Thursday, May 2, 2013
Van Morrison "Moondance" [1970]
As soon as the 70s started, the fun of the 60s ended. No record depicts this sad chapter of Western history more than Van Morrison's "Moondance," a sluggish compilation of un-crisp approximations of soul music by a pitchy Mick who couldn't carry Marvin Gaye's jockstrap. Van is constantly being bowled over by the lovers, music and drugs in his life during the course of "Moondance," and listening to his vocal delivery throughout, one can only guess that all three are due to extremely poor decision-making. He sounds like a tenor sax honking amateurishly over the band at the lame supper club, rambling inexpertly and lunging desperately for what someone, anyone might perceive as being "soulful" ("funky" left his place long before he ever got started). And because this approach gave that Counting Crows bastard the idea to do the same thing, Van loses extra points. In short, "blue-eyed soul" is as real as the Easter Bunny, and on "Moondance," Van dons the rabbit ears and fuzzy tail.

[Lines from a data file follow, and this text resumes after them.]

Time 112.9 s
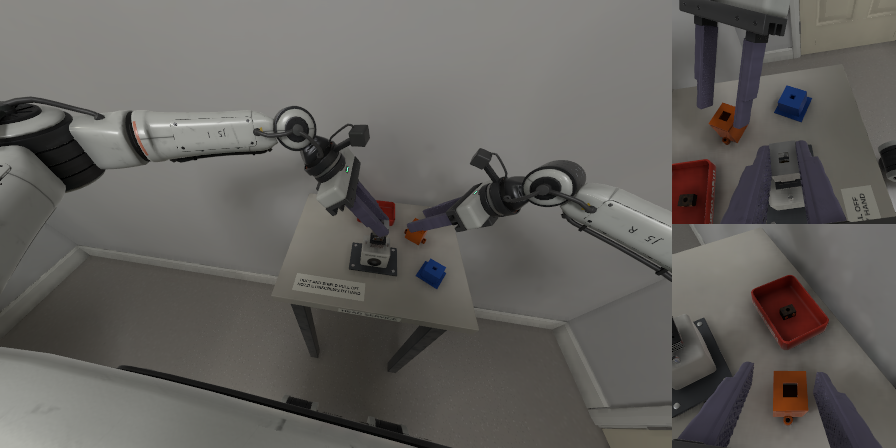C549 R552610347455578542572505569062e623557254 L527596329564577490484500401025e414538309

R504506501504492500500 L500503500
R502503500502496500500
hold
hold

LCD Soundsystem "Sound of Silver" [2007]
"Dance Music for Dorks" should have been this album's title, and the concept offers a classic good news/bad news scenario. Good news: you can dance any stupid way you damn well please to LCD Soundsystem and no one else can call you out because they all look way stupid too. Bad news: this is the age of instant digital embarrassment, so shake your booty in public at your own risk, lest you wind up going viral and in Daniel Tosh's wheelhouse. Generally constructed by a random white boy with too much time on his hands, James Murphy devises ill-conceived concepts like imitating Berlin-era Bowie mixed with bad disco, singing with his sinuses clogged with snot, busting out synthesizers that were passé when Devo still did world tours and insisting on purveying extremely un-hilarious lyrical neurotica. I'm sensing a bit of Schadenfreude when it comes to the minor success of LCD Soundsystem: it soon becomes very easy for the listener to say, "Yeah, my band/life might suck, but at least I don't come off like this douchebag!" Besides, if silver really sounded like "Sound of Silver," it'd be totally worthless.